Het tweede middel stelt een procesrechtelijk aspect van het geding aan de orde. Het betreft wat de president in zijn vonnis noemt het ‘’vijfde en zesde verweer’’ van [eiser], welke verweren hij tezamen behandelt, doch waarvan niet geheel duidelijk is hoe de president ze heeft opgevat. [eiser] stelt bij conclusie van antwoord dat de zaak niet spoedeisend is en wijst er op dat [verweerster] verscheidene maanden heeft gewacht alvorens de actie in te stellen. Voorts stelt hij in dit verband dat hij inmiddels de hoofdzaak heeft aanhangig gemaakt, waarin hij vordert een verklaring voor recht, dat hij gerechtigd is voor [A] te werken en hij vervolgt: Voorzover aangenomen zou moeten worden, dat enig concurrentiebeding daaraan in de weg staat, verzoekt gedaagde subsidiair matiging van het concurrentiebeding, gezien gedaagdes zeer grote belang vergeleken met het belang van [verweerster], hetwelk, voorzover daarvan al sprake is, geheel wegvalt. Het woord ‘’gedaagde’’ in deze passage wijst er op, dat dit een verzoek is in het kort geding en niet een mededeling van hetgeen in de hoofdzaak — waar [eiser] immers eiser is — wordt gevorderd. De overwegingen van het vonnis van de president wijzen echter veeleer naar een opvatting in laatstgemelde zin, immers een afwijzing van dit verzoek komt daarin niet voor, doch wel een overweging, dat de president niet de verwachting heeft, dat [eiser] in zijn vordering ex art. 1637 x B.W. zal slagen. In de memorie van grieven wordt, duidelijker, ‘’in het huidige geding’’ wijziging van het concurrentiebeding verzocht in dier voege, dat het niet geldt voor [A] S.A. Het Hof vat dit op als een herhaling van een in prima gedaan verzoek en verklaart dit niet-ontvankelijk, omdat in kort geding geen beslissing ten gronde kan worden gegeven nog daargelaten dat geen grief is opgeworpen dat de president aan dit verzoek is voorbijgegaan —. Het eerste onderdeel van het tweede middel, inhoudende dat dit verzoek rechtens moest gelden als een nieuwe weer en door het Hof had moeten worden onderzocht, mist feitelijke grondslag, want het Hof hééft de weer onderzocht, zoals uit de zoeven geciteerde overweging blijkt. Het Hof overwoog kennelijk ten overvloede (‘’daargelaten dat’’), dat [eiser] van het voorbijgaan aan het verzoek door de president geen grief had gemaakt. Ook onderdeel b kan daarom niet slagen.
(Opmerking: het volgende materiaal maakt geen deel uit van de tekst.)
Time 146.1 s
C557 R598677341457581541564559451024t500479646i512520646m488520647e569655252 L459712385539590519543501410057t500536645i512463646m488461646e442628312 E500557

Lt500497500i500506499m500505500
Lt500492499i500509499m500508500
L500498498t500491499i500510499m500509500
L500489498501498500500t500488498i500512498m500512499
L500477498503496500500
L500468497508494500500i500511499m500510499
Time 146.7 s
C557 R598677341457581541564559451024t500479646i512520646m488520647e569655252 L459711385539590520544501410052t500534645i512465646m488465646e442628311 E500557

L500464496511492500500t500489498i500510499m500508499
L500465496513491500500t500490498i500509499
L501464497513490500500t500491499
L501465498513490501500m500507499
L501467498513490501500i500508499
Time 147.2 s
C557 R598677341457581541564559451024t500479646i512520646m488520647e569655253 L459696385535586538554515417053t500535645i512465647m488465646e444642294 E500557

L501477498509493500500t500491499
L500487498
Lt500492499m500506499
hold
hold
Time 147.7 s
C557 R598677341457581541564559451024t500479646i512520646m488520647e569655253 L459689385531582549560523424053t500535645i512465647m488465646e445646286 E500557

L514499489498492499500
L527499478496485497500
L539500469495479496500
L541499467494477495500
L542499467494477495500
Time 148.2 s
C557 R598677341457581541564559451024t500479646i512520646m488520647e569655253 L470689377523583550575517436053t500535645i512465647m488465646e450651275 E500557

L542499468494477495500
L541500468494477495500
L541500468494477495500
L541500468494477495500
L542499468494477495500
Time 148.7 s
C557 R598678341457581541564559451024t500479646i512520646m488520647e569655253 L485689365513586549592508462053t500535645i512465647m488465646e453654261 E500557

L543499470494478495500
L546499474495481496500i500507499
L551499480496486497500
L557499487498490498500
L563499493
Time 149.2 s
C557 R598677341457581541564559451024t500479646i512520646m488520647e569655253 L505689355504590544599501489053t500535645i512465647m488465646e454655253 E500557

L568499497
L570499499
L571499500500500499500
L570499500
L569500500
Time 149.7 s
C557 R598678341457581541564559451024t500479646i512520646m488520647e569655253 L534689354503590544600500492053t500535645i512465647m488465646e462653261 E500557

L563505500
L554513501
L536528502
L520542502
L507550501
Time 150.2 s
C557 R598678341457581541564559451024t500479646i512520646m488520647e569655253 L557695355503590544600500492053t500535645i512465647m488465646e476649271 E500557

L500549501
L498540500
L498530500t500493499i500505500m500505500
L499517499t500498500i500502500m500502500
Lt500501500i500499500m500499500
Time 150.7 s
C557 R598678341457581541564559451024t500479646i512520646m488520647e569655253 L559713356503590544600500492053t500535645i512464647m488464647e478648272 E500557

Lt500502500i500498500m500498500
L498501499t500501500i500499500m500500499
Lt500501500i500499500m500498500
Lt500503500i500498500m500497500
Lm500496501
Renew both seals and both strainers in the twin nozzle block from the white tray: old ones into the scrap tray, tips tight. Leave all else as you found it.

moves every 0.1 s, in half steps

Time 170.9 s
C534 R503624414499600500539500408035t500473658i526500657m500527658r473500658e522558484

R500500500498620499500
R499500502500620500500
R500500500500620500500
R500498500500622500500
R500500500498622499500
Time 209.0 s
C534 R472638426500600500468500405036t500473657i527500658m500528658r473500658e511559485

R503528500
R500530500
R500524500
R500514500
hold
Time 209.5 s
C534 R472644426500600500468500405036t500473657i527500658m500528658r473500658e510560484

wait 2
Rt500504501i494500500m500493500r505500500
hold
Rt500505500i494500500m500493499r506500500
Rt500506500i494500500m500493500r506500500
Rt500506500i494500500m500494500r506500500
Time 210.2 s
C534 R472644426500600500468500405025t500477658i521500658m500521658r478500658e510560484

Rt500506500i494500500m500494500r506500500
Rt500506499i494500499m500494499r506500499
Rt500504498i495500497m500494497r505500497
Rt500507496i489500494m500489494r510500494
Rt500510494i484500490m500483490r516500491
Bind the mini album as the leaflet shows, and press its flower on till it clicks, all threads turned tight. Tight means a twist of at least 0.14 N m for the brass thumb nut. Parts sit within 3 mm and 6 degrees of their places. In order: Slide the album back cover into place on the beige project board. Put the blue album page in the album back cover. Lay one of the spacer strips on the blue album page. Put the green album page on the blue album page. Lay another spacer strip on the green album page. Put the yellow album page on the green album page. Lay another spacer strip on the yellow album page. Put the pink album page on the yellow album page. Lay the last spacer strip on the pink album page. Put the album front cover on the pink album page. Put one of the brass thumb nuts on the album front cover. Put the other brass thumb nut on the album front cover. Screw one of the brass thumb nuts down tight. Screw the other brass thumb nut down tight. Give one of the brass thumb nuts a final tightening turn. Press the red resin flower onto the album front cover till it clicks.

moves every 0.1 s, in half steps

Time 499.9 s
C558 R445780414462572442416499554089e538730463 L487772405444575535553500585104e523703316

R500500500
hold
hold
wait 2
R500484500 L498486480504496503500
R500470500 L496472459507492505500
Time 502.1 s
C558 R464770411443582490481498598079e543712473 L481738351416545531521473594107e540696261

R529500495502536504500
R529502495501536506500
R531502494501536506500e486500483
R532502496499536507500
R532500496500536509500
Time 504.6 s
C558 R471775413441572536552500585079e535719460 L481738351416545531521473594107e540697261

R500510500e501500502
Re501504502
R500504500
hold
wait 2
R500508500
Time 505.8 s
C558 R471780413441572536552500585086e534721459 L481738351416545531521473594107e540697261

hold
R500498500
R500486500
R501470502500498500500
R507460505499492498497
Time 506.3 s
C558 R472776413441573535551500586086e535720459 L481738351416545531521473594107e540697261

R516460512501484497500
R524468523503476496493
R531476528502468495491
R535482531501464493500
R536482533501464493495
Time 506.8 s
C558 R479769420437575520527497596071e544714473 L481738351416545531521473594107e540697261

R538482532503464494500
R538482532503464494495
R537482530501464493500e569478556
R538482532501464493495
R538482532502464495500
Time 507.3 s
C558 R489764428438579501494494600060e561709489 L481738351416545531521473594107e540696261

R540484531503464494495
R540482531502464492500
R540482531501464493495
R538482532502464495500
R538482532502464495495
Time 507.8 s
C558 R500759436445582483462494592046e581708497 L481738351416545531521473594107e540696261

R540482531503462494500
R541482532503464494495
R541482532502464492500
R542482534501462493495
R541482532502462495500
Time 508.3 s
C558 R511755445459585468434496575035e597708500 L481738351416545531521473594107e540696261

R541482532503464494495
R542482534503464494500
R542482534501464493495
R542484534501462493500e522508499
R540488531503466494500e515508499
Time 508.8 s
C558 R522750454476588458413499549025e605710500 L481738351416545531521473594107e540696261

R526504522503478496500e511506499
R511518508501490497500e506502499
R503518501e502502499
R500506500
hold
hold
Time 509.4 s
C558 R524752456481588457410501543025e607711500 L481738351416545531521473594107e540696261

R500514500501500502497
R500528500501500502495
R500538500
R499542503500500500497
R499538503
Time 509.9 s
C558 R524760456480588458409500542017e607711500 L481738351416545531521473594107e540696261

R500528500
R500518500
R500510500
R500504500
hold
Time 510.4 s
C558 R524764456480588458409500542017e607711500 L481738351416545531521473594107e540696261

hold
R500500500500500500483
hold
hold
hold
In onderdeel c bestrijdt eisers 's Hofs oordeel, dat eiser niet-ontvankelijk is in zijn verzoek tot wijziging van het concurrentiebeding, omdat in een kort geding geen beslissing ten gronde kan worden gegeven. Eiser verlangt m.i. van de rechter teveel, wanneer hij wil dat zijn verzoek tot ‘’wijziging van het concurrentiebeding’’ wordt opgevat als een verzoek tot schorsing in afwachting van de uitspraak in het bodemgeschil. Dan had hij dat moeten vragen en de uitlegging door het Hof van de geciteerde woorden als strekkende tot wijziging (constitutief) van het tussen partijen geldende beding is feitelijk en in cassatie onaantastbaar. De beperkter strekking van het verzoek is m.i. tot haar recht gekomen in de overweging van de president, dat er reden zou zijn de voorziening te weigeren indien hij de stellige verwachting zou hebben, dat [eiser] in zijn vordering ex art. 1637 x tweede lid zou slagen, welke verwachting hij echter niet had. Tegen deze overweging vindt men echter geen grief ingebracht.
Ik heb de eer te concluderen tot verwerping van het beroep, met veroordeling van de eiser in de kosten op de cassatie gevallen.